RECOMMENDATIONS: DDAVP is the drug of choice for patients with mild hemophilia or type 1 or 2 (except 2B) von Willebrand's disease whose response to DDAVP in previous testing has been found to be adequate. Therapeutic blood components of choice include recombinant products and virally inactivated plasma-derived products. In Canada the recommended products are recombinant Factor VIII for hemophilia A, high-purity plasma-derived Factor IX for hemophilia B and plasma-derived Factor VIII concentrates containing adequate von Willebrand factor (e.g., Haemate P) for von Willebrand's disease. Dosages vary according to specific indications. Adjunctive antifibrinolytic agents, topical thrombin and fibrin sealant are useful for the treatment of oral or dental bleeds and localized bleeds in accessible sites. In patients with inhibitor antibodies, high-dose human or porcine Factor VIII is usually effective when the inhibitor titre is less than 5 Bethesda units/mL. In nonresponsive patients, or in those whose inhibitor titre is higher, "bypassing" agents (e.g., activated prothrombin-complex concentrate and recombinant Factor VIIa) are useful. Long-term management may include immune-tolerance induction.

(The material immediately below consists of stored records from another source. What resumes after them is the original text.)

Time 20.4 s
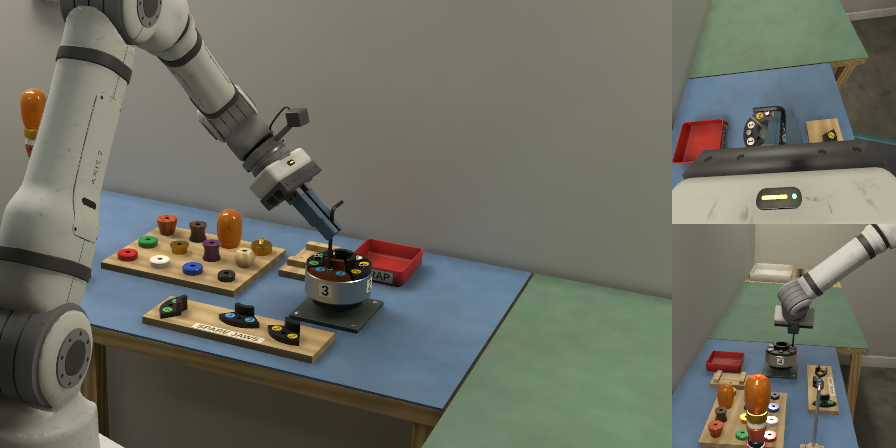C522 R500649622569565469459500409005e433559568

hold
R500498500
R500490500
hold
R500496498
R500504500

VALIDATION: These recommendations were reviewed and approved by the Association of Hemophilia Clinic Directors of Canada (AHCDC) and the Medical and Scientific Advisory Committee of the Canadian Hemophilia Society. No similar consensus statements or practice guidelines are available for comparison.

SPONSORS: These recommendations were developed at the request of the Canadian Blood Agency, which funds the provision of all coagulation-factor concentrates for people with congenital bleeding disorders, and were developed and endorsed by the AHCDC and the Medical and Scientific Advisory Committee of the Canadian Hemophilia Society.